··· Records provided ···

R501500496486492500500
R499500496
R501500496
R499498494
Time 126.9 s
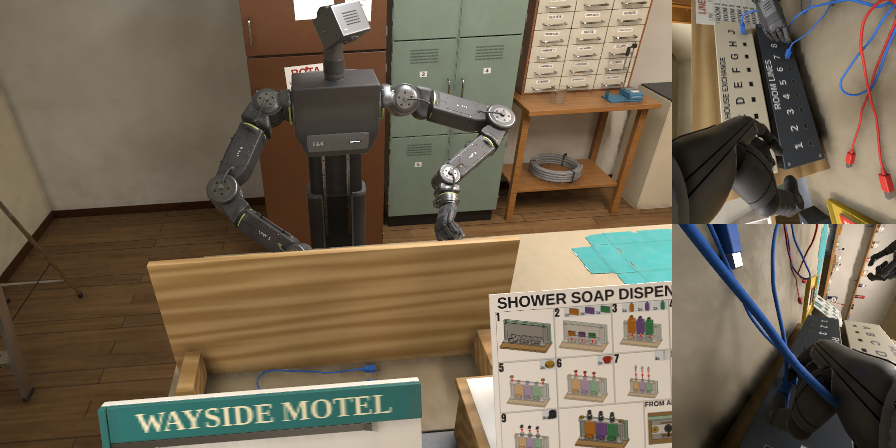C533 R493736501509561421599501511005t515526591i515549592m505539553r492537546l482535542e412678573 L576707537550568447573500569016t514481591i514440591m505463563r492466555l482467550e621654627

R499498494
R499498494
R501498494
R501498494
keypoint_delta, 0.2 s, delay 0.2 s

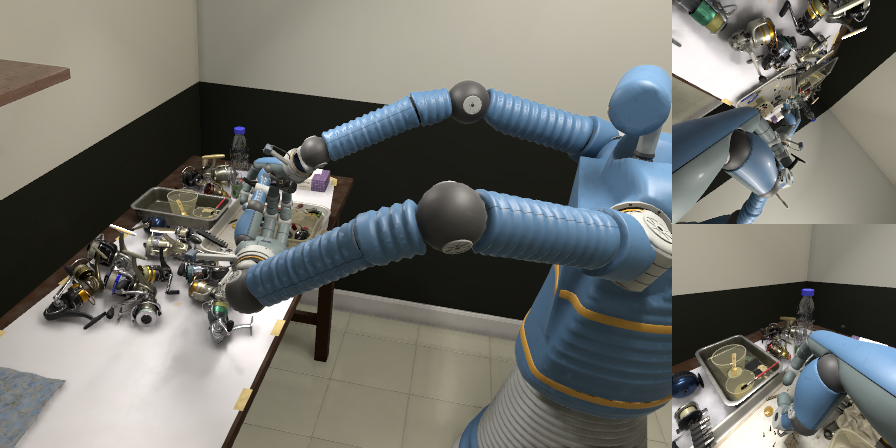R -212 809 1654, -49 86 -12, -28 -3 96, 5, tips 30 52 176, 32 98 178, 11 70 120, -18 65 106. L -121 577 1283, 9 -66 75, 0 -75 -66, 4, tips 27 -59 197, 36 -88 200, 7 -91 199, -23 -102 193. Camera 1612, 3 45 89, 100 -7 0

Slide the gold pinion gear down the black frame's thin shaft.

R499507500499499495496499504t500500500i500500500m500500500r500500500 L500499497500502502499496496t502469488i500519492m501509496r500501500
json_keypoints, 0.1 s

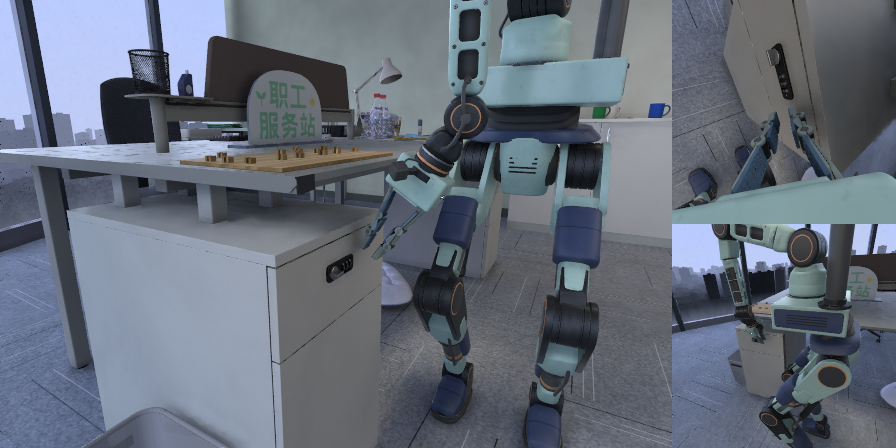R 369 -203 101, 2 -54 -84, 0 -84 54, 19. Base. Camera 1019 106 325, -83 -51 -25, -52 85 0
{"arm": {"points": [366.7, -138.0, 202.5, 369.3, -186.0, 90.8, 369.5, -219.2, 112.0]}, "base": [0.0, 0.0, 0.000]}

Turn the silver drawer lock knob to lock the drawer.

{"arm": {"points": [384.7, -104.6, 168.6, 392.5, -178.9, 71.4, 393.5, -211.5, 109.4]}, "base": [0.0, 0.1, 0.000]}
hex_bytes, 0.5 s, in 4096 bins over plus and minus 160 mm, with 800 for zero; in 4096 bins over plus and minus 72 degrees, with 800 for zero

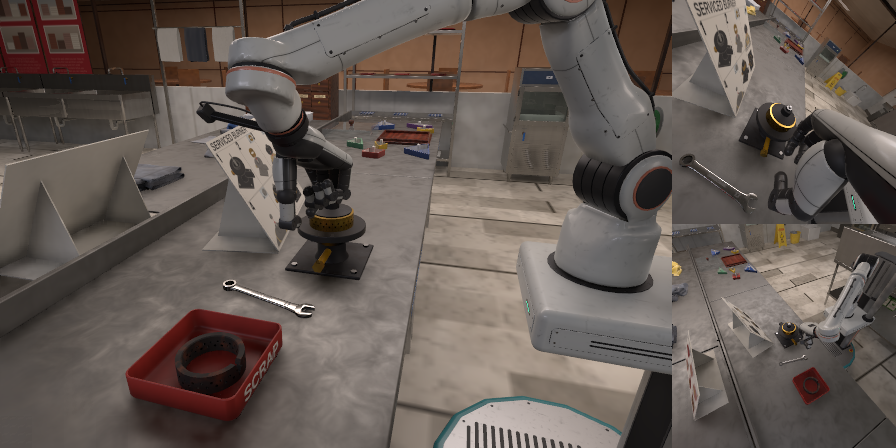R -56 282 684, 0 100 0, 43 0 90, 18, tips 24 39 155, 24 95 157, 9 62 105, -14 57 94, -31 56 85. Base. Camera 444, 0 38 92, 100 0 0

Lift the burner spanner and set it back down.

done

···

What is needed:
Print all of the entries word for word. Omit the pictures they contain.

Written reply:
R501500496486492500500
R499500496
R501500496
R499498494
Time 126.9 s
C533 R493736501509561421599501511005t515526591i515549592m505539553r492537546l482535542e412678573 L576707537550568447573500569016t514481591i514440591m505463563r492466555l482467550e621654627

R499498494
R499498494
R501498494
R501498494
keypoint_delta, 0.2 s, delay 0.2 s

R -212 809 1654, -49 86 -12, -28 -3 96, 5, tips 30 52 176, 32 98 178, 11 70 120, -18 65 106. L -121 577 1283, 9 -66 75, 0 -75 -66, 4, tips 27 -59 197, 36 -88 200, 7 -91 199, -23 -102 193. Camera 1612, 3 45 89, 100 -7 0

Slide the gold pinion gear down the black frame's thin shaft.

R499507500499499495496499504t500500500i500500500m500500500r500500500 L500499497500502502499496496t502469488i500519492m501509496r500501500
json_keypoints, 0.1 s

R 369 -203 101, 2 -54 -84, 0 -84 54, 19. Base. Camera 1019 106 325, -83 -51 -25, -52 85 0
{"arm": {"points": [366.7, -138.0, 202.5, 369.3, -186.0, 90.8, 369.5, -219.2, 112.0]}, "base": [0.0, 0.0, 0.000]}

Turn the silver drawer lock knob to lock the drawer.

{"arm": {"points": [384.7, -104.6, 168.6, 392.5, -178.9, 71.4, 393.5, -211.5, 109.4]}, "base": [0.0, 0.1, 0.000]}
hex_bytes, 0.5 s, in 4096 bins over plus and minus 160 mm, with 800 for zero; in 4096 bins over plus and minus 72 degrees, with 800 for zero

R -56 282 684, 0 100 0, 43 0 90, 18, tips 24 39 155, 24 95 157, 9 62 105, -14 57 94, -31 56 85. Base. Camera 444, 0 38 92, 100 0 0

Lift the burner spanner and set it back down.

done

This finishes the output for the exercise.